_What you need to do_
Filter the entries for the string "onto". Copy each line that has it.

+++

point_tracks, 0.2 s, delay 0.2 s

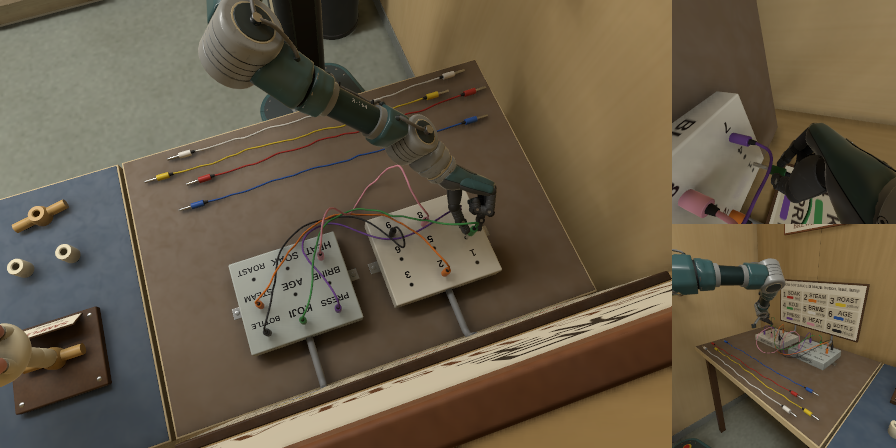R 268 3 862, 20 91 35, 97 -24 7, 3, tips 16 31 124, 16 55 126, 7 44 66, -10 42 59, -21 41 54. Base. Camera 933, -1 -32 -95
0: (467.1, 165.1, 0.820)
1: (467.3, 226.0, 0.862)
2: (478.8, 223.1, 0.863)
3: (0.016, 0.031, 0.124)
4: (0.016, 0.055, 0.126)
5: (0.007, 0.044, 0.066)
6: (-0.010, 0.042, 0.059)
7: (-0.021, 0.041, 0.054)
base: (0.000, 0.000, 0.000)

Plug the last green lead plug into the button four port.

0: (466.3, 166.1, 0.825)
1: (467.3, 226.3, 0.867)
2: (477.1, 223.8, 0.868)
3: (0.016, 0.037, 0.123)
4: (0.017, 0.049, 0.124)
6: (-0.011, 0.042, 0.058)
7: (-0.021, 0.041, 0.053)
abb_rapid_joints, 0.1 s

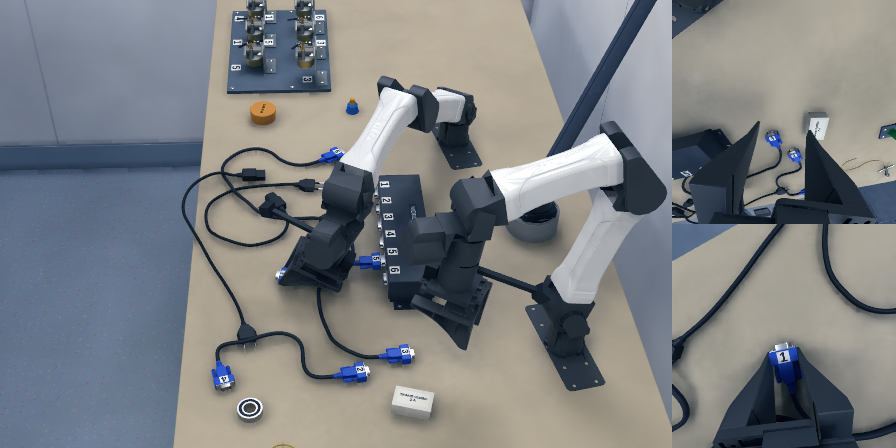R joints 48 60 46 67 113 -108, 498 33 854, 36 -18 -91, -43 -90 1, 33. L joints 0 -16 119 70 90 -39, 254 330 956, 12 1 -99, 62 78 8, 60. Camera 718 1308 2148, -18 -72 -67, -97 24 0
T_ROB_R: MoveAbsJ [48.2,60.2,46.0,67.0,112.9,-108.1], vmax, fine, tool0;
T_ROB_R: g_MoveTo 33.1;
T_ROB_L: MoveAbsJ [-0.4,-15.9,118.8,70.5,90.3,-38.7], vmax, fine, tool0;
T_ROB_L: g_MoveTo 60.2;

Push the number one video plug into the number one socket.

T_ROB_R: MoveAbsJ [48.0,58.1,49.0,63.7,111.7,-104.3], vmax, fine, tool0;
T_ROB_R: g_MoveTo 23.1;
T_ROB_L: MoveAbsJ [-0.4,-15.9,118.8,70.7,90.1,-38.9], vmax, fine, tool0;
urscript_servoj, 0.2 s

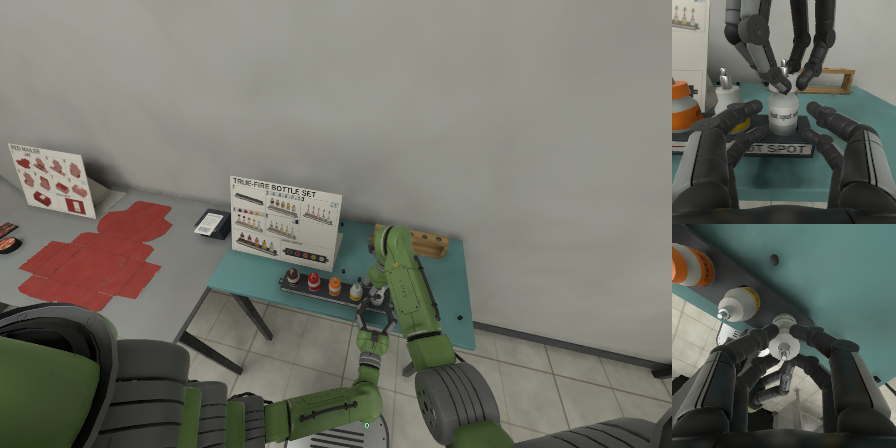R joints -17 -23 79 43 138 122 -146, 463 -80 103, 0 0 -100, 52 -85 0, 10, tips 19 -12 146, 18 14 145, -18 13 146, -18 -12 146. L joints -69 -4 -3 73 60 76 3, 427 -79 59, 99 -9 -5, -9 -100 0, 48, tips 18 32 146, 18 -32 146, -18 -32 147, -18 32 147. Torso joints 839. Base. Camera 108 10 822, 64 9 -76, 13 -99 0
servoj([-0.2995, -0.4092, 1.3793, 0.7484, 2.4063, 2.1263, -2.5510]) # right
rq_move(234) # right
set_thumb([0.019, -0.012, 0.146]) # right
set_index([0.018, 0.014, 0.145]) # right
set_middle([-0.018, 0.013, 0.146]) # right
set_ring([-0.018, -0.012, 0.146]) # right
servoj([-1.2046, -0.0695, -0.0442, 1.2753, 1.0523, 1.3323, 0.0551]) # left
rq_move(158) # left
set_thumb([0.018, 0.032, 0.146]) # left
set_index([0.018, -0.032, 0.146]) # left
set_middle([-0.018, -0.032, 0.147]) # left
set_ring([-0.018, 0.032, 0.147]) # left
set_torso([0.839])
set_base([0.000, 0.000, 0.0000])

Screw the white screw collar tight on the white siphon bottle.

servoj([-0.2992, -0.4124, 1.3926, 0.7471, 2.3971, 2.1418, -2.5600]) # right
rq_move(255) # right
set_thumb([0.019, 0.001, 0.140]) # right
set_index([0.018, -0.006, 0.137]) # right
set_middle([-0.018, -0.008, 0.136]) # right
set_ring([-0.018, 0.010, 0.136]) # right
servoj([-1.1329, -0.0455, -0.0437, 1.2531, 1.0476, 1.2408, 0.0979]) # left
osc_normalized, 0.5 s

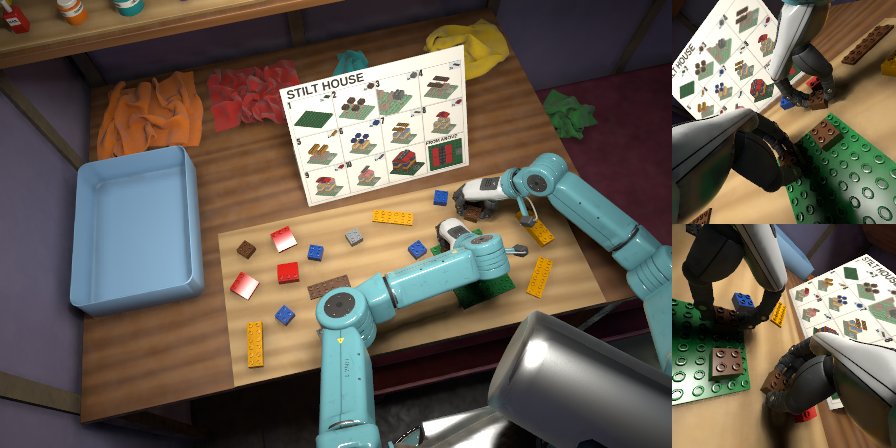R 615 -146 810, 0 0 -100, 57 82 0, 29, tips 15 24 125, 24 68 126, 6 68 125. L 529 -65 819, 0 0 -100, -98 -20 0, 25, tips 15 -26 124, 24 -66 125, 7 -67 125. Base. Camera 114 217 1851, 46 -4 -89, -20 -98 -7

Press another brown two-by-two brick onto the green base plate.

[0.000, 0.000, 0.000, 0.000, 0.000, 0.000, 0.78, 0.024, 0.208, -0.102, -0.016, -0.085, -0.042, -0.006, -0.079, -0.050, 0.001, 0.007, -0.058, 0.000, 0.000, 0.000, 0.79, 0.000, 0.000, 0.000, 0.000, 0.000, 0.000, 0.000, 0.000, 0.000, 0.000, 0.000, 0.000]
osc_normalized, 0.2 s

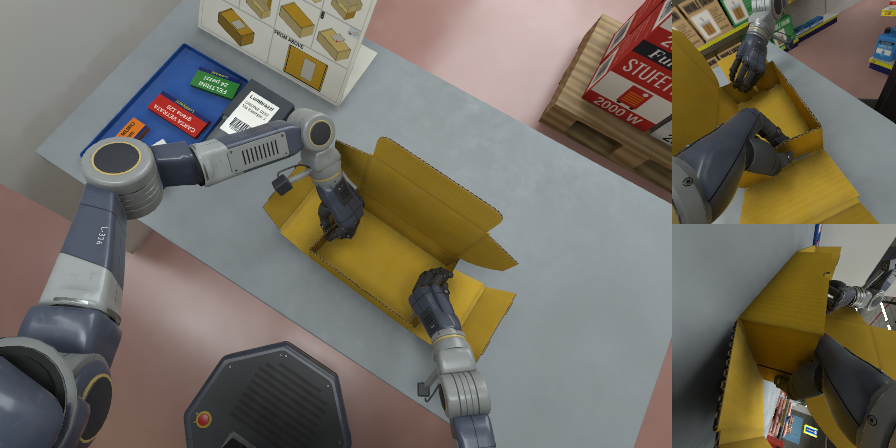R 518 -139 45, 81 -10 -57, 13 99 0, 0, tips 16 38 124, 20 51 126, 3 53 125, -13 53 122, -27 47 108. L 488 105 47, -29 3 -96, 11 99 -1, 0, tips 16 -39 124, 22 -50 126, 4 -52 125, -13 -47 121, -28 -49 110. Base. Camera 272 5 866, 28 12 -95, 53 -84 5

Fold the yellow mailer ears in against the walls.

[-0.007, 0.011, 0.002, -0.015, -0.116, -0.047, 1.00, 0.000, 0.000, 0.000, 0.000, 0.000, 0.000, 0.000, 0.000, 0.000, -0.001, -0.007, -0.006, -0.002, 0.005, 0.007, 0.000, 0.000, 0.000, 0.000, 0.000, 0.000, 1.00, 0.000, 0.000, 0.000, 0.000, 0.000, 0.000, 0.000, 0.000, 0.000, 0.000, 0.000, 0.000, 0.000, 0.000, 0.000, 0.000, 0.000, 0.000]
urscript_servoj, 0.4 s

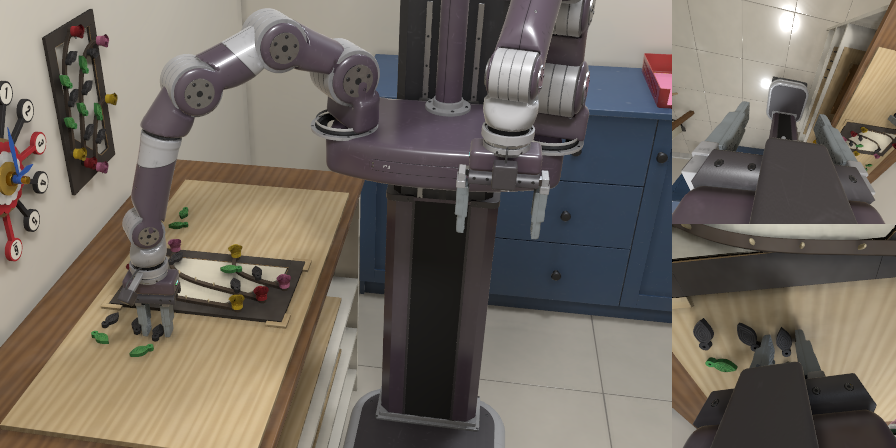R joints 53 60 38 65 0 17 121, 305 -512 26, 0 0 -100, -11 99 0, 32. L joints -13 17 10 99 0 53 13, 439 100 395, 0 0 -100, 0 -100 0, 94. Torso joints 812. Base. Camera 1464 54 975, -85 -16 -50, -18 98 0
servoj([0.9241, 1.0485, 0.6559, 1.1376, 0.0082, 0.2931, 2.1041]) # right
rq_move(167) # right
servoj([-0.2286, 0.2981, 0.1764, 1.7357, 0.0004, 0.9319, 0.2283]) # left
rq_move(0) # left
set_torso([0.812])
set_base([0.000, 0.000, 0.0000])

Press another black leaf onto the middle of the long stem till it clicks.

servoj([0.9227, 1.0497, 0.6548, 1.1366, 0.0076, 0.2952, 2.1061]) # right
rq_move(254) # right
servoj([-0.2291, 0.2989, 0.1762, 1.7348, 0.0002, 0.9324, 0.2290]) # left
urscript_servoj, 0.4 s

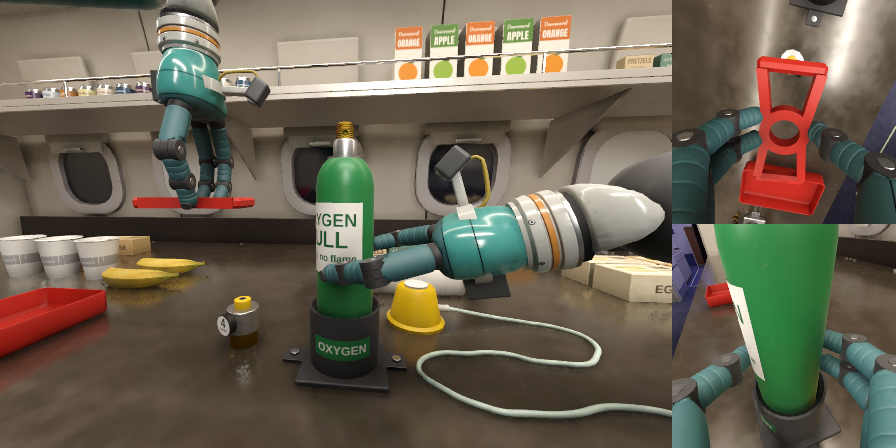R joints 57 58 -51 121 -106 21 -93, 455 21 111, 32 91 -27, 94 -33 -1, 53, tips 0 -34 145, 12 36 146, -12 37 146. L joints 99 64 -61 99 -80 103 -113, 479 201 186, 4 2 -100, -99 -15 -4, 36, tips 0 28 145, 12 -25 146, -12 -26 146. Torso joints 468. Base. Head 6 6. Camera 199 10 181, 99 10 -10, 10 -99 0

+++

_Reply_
Press another brown two-by-two brick onto the green base plate.
Press another black leaf onto the middle of the long stem till it clicks.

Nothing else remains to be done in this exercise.